Já fazia um bom tempo – desde aquela discussão entre eles – que a situação entre os dois estava estranha. Não que Harry fosse mal-educado ou grosso com Gina, nunca isso acontecera; pelo contrário, ele continuava sendo muito gentil com ela, mas Gina sentia quase como se ele fosse o antigo Harry: gentil, porém distante. Bem, ela não podia reclamar, não é? Ela tinha praticamente pedido por isso naquela discussão. Ela não vivia repetindo para si mesma que teria sido muito melhor para todos se aquele dia, quando Harry bateu a cabeça, jamais tivesse acontecido e que ele tivesse continuado a ser o mesmo? Pois bem, o pedido dela tinha sido atendido. E agora ela não queria ter sido ouvida.

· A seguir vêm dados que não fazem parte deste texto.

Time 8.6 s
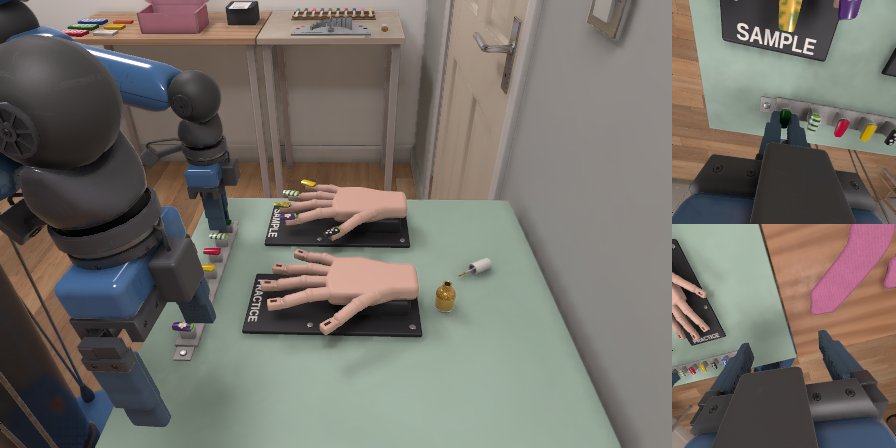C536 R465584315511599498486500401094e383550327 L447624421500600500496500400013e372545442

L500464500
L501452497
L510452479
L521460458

- Gina... – ela ouviu a voz dele chamando-a. Ela se forçou a sair de seus devaneios, encarando-o; Harry tinha o olhar perdido na sala vazia. - ...me conte sobre o baile que vocês estavam comentando.

- O baile do quarto ano, você quer dizer?

- É, fale sobre ele... – ele pediu. – Se você não se importar, é claro.

Sim, ela se importava. Falar sobre aquela ocasião envolvia muitas coisas, como por exemplo, como ele preferiu convidar Cho Chang e ser dispensado por ela do que convidá-la. Mas é claro, tinha sido bobagem de Gina... Harry não teria olhos para a pequena irmãzinha do seu melhor amigo...

Por outro lado, ela não conseguia negar o pedido dele. Não quando ele falava com ela utilizando aquele tom de voz calmo e suave, seus olhos verdes perdidos tristemente em algum ponto inimaginável da sala vazia. Gina suspirou uma outra vez, preferindo brincar com uma linha solta de sua roupa a olhar para Harry.

- Aquele baile... – ela começou, sentindo o quão era difícil falar daquele assunto, principalmente com quem estava falando. - ...foi um evento do Torneio Tribruxo... Acho que já te contei sobre ele, não foi?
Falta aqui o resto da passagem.